Ruido mediático

Vivimos tiempos apasionantes, tiempos de cambio. Me fascina ver cómo la vida se nos hace más fácil y a la vez más compleja. Tenemos posibilidades ni siquiera imaginadas hace apenas veinte años. Pero el progreso, basado en la democracia, tiene un coste: nunca antes hubo tanto imbécil encaramado sobre la espalda de los medios de comunicación. Claro que de eso precisamente viven los medios, de llenar espacio con declaraciones de impacto donde no falte algún aserto ridículo pronunciado con gravedad.
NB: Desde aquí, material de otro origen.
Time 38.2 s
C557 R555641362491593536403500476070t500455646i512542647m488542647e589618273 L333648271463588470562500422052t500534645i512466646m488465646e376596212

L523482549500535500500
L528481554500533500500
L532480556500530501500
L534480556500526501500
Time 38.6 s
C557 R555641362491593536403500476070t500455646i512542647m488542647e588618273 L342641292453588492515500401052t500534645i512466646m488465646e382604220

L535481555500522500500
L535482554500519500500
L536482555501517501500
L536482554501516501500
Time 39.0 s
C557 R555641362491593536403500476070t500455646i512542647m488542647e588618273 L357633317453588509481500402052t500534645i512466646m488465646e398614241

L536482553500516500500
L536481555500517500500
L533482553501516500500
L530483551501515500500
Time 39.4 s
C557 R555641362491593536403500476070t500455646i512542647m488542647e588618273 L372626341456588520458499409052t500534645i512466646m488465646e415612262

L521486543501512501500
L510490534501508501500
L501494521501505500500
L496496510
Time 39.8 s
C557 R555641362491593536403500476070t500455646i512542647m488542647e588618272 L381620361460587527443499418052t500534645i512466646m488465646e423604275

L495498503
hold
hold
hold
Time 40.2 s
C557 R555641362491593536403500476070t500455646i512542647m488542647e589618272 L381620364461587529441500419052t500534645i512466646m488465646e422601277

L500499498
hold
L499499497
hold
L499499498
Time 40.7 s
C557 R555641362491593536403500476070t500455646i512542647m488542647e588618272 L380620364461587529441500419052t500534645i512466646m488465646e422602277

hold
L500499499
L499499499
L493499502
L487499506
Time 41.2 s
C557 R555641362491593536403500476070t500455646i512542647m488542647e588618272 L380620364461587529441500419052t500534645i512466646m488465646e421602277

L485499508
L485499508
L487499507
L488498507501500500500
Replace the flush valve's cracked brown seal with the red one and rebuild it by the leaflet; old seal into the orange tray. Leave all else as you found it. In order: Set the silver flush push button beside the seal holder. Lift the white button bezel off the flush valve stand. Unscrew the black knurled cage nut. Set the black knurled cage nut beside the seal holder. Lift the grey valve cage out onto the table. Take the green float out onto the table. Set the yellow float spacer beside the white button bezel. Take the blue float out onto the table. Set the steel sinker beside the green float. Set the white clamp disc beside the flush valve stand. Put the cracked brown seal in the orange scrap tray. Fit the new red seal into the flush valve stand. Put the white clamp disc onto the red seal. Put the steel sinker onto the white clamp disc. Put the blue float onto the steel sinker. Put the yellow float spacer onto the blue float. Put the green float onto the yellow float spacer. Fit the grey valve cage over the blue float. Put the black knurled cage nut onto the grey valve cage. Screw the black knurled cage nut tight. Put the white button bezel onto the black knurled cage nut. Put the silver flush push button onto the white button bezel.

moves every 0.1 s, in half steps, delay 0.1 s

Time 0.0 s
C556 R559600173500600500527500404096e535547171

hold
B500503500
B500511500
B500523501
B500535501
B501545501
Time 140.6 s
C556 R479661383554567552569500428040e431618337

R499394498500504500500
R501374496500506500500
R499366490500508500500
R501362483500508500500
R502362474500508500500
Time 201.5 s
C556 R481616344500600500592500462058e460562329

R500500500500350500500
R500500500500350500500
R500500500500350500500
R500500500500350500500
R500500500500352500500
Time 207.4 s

Me acuerdo que mi abuelo, el único que conocí, era un hombre parco en palabras. Vivió una guerra y sufrió por ello pero jamás me contó ninguna batalla; las he sabido después por referidos ajenos. Siempre he pensado que para mi suerte no podría vivir con la misma intensidad que mi abuelo el fatalismo español: no he perdido una guerra, ni he pasado hambre; tampoco veré a mis hijas sirviendo en casa ajena. Y, sobre todo, sé que la medicina paliará con más eficacia mis enfermedades. Si me comparo con él, soy un privilegiado. Un privilegiado y un infeliz rodeado de un ruido mediático que repite y repite discursos impostados, ajenos a mis intereses, hueros porque el gallo que fecunda las ideas se ha quedado alelado mirando a personajes de papel, impostores, impostoras, que pugnan con otros para ocupar la cabecera y desde allí propagar su nadería.

Mi abuelo terminó sus días rumiando en silencio el ruido de los recuerdos cuando la parálisis le atenazaba medio cuerpo. Decir que tuvo suerte es literatura; no lo envidio, salvo porque nunca supo lo que pasaba en el mundo.